The smart contracts in Web3 are decentralized and handle the business logic of transactions. Interactions with the front-end are then passed to the smart contracts and the Ethereum virtual machine (EVM), which adds transactions to the blockchain. The Web3 stack consists of layers such as centralized applications, cryptocurrency wallets like MetaMask, and developer environments. Unit and UI tests can be performed using familiar frameworks, while integration tests can use smart contract libraries. However, full end-to-end tests face challenges due to the need for third-party providers like MetaMask. Faking UI interactions is complex, and existing test frameworks do not support these plugins. One approach is to mock the Web3 flow, where the user interacts with the Web3, which then interacts with MetaMask or the third-party provider to send transactions to the Ethereum blockchain.
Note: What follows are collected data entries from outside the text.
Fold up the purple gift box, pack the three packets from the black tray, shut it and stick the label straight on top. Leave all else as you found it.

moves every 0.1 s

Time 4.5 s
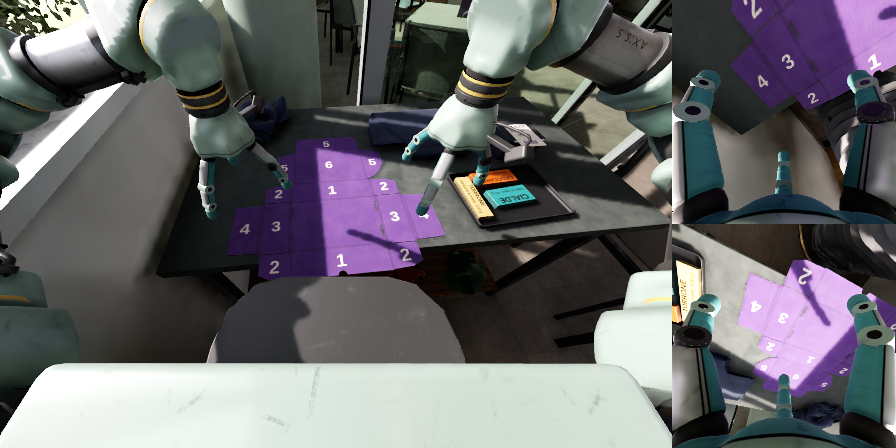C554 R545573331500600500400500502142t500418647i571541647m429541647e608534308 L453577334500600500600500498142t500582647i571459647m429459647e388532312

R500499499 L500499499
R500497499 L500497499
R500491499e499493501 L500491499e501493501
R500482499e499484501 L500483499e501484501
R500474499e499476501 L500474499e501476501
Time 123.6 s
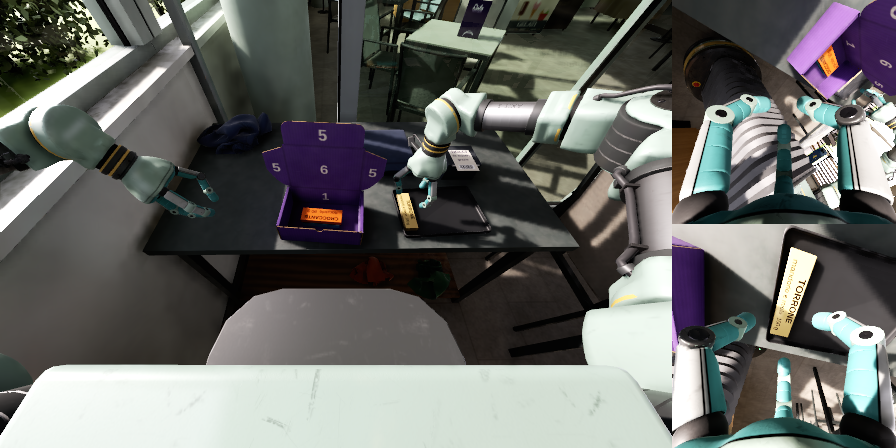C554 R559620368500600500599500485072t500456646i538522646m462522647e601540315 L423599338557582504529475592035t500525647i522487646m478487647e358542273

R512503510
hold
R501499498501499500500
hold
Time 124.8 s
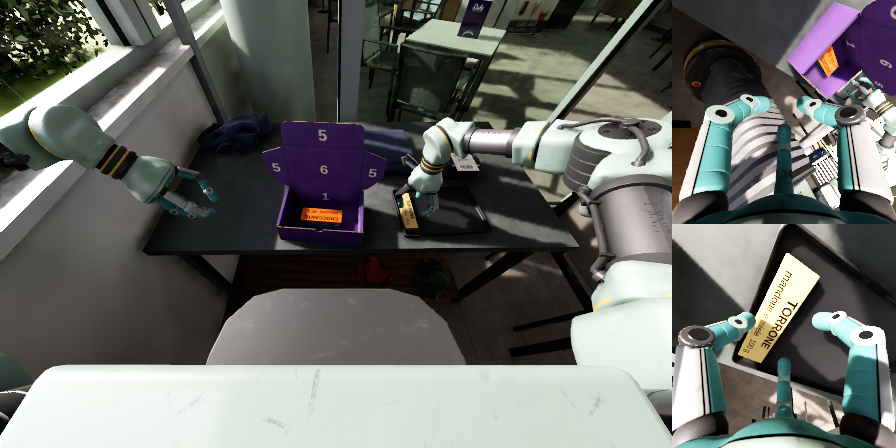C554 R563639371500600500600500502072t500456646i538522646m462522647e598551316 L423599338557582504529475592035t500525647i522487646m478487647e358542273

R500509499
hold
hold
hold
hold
But then the smart contracts, the EVM and the Ethereum blockchain, this is something that is going to be decentralized. And the smart contracts, they have the business logic, or the protocol of these transactions and these business. So basically now, what we have is just we are going to interact with the front-end and then the front-end is going to interact with the smart contracts, and then EVM, the Ethereum virtual machine, and this is going to add the transaction to the blockchain. So it's going to add a new block to this Ethereum blockchain. And this is the part where it's decentralized.
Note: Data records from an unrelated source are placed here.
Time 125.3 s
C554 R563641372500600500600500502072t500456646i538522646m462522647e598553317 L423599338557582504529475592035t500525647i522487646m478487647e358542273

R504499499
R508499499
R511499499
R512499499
So this is an example of a WebTree stack. So we have some examples of like tools and frameworks, but you can see the layers. So you have the first layer with the centralized applications. So it can be something like MetaMask, which is a plugin to authorize it. Identity have wallets, it's a cryptocurrency wallet. Then you have Uniswap. Then you have another layer presentation layer, which is called then you have the developer environments where you can, you know, test your product. And then you have the other layers like blockchain interaction layer. And the network layer with the EVM blockchains. So this is not all the tools that you can use. It's just like an example with the most popular ones, I believe. But at least you have an idea of, you know, how it is their Web3 stack.
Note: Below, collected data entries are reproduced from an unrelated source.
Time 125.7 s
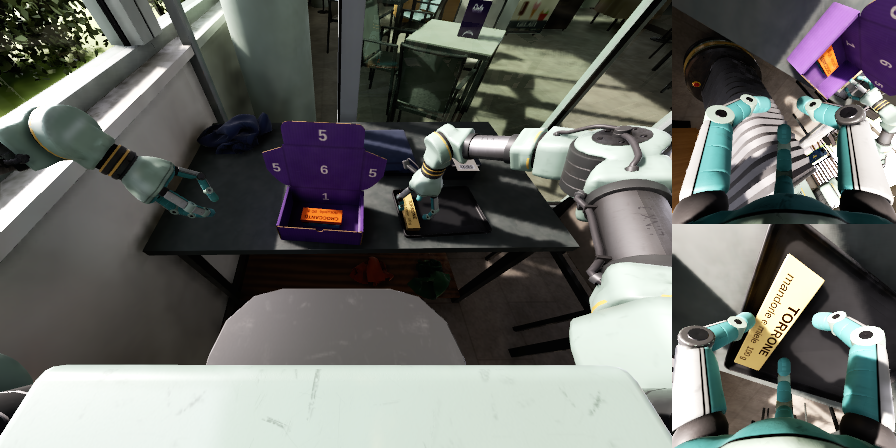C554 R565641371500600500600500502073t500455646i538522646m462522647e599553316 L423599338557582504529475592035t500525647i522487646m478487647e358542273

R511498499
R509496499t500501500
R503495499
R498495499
And then the tasks, they are, the end-to-end tasks are more like the problem with Web3. And if you want to do, you know, the unit tests, it's fine, you can use something that you already use it for, you know, web2 applications. You can use Jest, you can use Mocha, it's the same kind of framework. And then you can just verify, you know, if the components they are operating as intended. So UI tests are also not a problem, because you can still use the same frameworks that you use right now to do the tests. And, yeah, the integration tests, they are not a problem as well, because you can just use the smart contract libraries to mimic their own changes by just mocking the underlying EVM. So the problem is when you go and you try to do the full end-to-end tests without the mocking, because you have this third party provider that you need to use to communicate with the blockchain and submit the transactions, and most of the frameworks right now that do end-to-end tests, they cannot access this plugin. So one of the most used plugins is MetaMask, as I said, it's a cryptocurrency wallet, and you need these to interact with the Ethereum blockchain and sign the private keys and do the full transaction cycle flow. So yeah, faking these UI interactions is really complex and the test frameworks that we have right now, they don't support these plugins, even when running headless browser. So one of the approaches that I'm going to show you after is just mocking the WebTree. But this is basically what is the flow. So the user goes in and interacts with the WebTree that interacts with the MetaMask or the third-party provider. And then finally, MetaMask is able to send this transaction to the Ethereum blockchain and add the block there.